Aside from that, investors are bullish on MRAI for its heavy inside ownership. In December, the company’s CEO bought 17,500 common stock shares of MRAI at an average PPS of $4.2 for a total investment of $73,500. Only a few days later, the company reported other share purchases from MRAI’s management including 25,000 shares purchased by the company’s co-founder, 5,000 shares bought by its CFO, and 5,730 shares purchased by a member of the board. The total $1.1 million worth of MRAI common stock was purchased for between $4.17 to $4.42 per share. This means that insiders own 31% of the total shares because 6 million of the 20 million OS is owned by management.
This heavy insider ownership is definitely a bullish sign for investors but many are speculating whether there is something bigger brewing beneath the surface. This may be the myMarpai SMART app which connects users to providers helping them manage their family care. The app is scheduled to be released in January and if it proves useful it could push MRAI forward – possibly making it one of the best stocks under $5 for now.
The Master FURU @MrZackMorris is seeing a good entry point for MRAI given the company’s potential.
Looks like anticipation is building for MRAI’s new app as investors like @stockballa add in its current price range.
Currently, MRAI is trading at $4.46 with a resistance at 4.90 and shows a primary support at 4.16. The RSI is holding at 48 and the MACD has just become bullish. However, accumulation has been down trending.
Trading well below its high at $6.26, now could be a good entry point for MRAI ahead of its January catalysts. As MRAI draws more attention thanks to its (AI)-driven health technology, experienced management team, heavy insider ownership, and pipeline of services, MRAI could be one of the stocks under $5 that would make for a good swing opportunity at its current price.
MRAI Stock Forecast
Since its listing on NASDAQ, MRAI has shown its potential. In 2020, the company oversaw more than 534 thousand claims, $620 million in filed claims, but saved $418 million. Given its network with Aetena, Cigna, and Continental Beliefs – MRAI is positioned to excel in its sphere as it targets the 157 million Americans who receive employer sponsored health insurance. With $16.2 million in revenue, the company is using technology to reduce costs and increase its margin.
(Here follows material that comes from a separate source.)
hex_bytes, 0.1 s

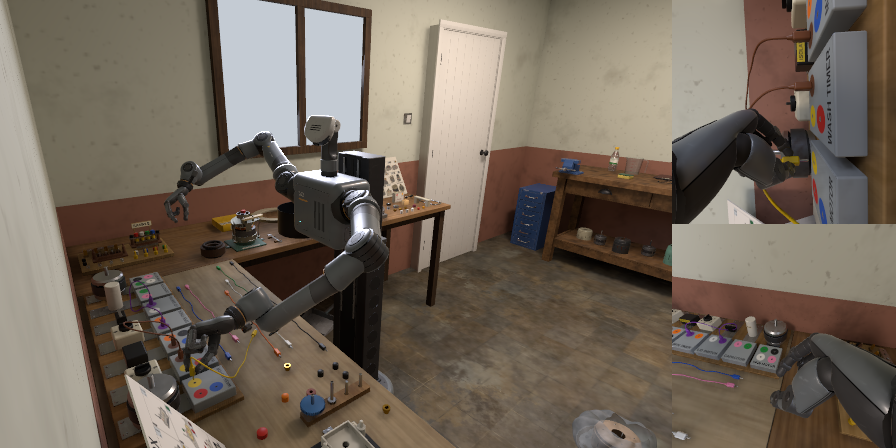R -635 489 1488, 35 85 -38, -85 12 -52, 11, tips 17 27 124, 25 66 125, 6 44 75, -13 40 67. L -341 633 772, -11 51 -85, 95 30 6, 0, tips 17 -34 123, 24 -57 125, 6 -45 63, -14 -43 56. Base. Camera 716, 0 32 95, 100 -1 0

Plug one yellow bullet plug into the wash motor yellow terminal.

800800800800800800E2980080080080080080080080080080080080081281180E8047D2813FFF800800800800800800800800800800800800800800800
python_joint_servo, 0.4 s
Currently, MRAI aims to reduce its costs to one third of the industry’s – if achieved MRAI will not be one of the healthcare stocks under $5 for long.
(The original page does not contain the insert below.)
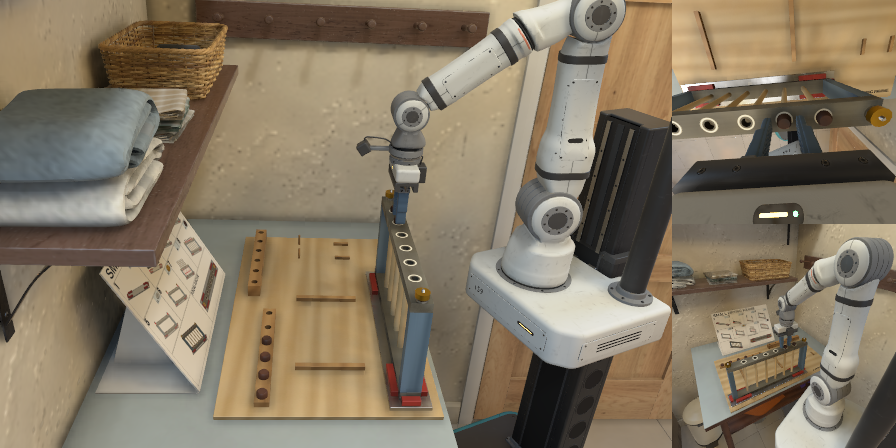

Investors are bullish on this stock given its solid financial performance and heavy insider ownership, but its cutting-edge technology will likely set the company apart in the long-term as it works to predict chronic conditions, high cost surgeries , and provide personalized health recommendations. Given its low float of only 5.47 million, investors are giving this stock a price target of $7 to $13 in the short term and almost double that in the long term. With this in mind, MRAI could warrant a long-term hold given its competitive edge.